Okay, so it wouldn’t be so gorgeous come the winter – perhaps it might even be a little gothic for some tastes – but Cleo could already imagine the tall windows of the house lit up with firelight from within, the swollen-globe lights that strung the path from the car park at the gates to the front door glowing comfortingly, perhaps even a few shining flakes of snow swirling gently down from a starry sky. The four bridesmaids, each with fat fur stoles across their shoulders. Nora, all in white, glowing in the half-light of a winter afternoon. Amazing. She hadn’t even seen the inside yet and she was pretty sold.
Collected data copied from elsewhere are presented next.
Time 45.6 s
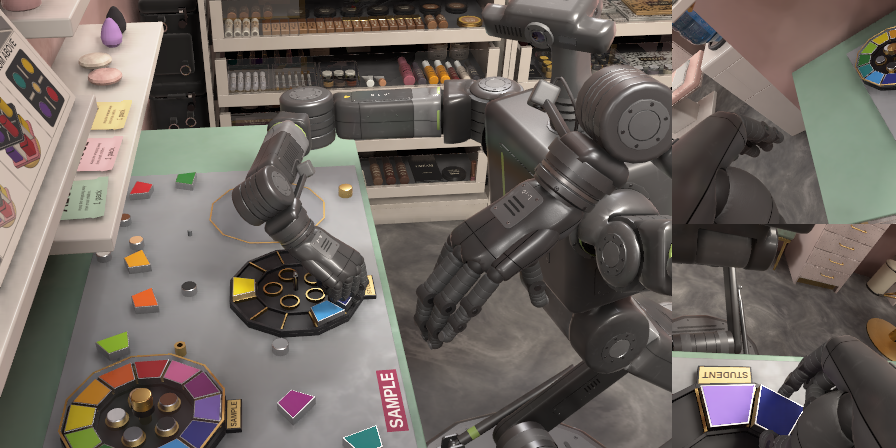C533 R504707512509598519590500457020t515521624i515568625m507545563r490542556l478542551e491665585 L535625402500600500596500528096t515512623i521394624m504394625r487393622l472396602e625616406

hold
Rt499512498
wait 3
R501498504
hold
‘Ooh, the café is open,’ Gray interrupted her reverie, having clocked the delightfully renovated stables selling cakes and concessions off to one side of the main building. ‘I could murder a scone.’
Cleo laughed. ‘I did basically insist you drive me out to the countryside with fifteen minutes’ notice on a Saturday morning – a scone would be the least I could do! But really, thank you,’ she insisted. ‘You saved my arse. I really need to learn how to drive.’
Gray cocked a smile. ‘But then how would I keep in scones?’
‘Well, there is that,’ Cleo nodded. ‘I can’t believe my luck that you had nothing better to do!’
‘What could be better than driving out to the home counties of a weekend to play fake-fiancé with my best friend from work?’
‘Plus getting to eat scones,’ Cleo reminded him.
‘Plus scones, of course,’ Gray agreed solemnly. ‘Shall we?’ He made a move towards the stables’ courtyard.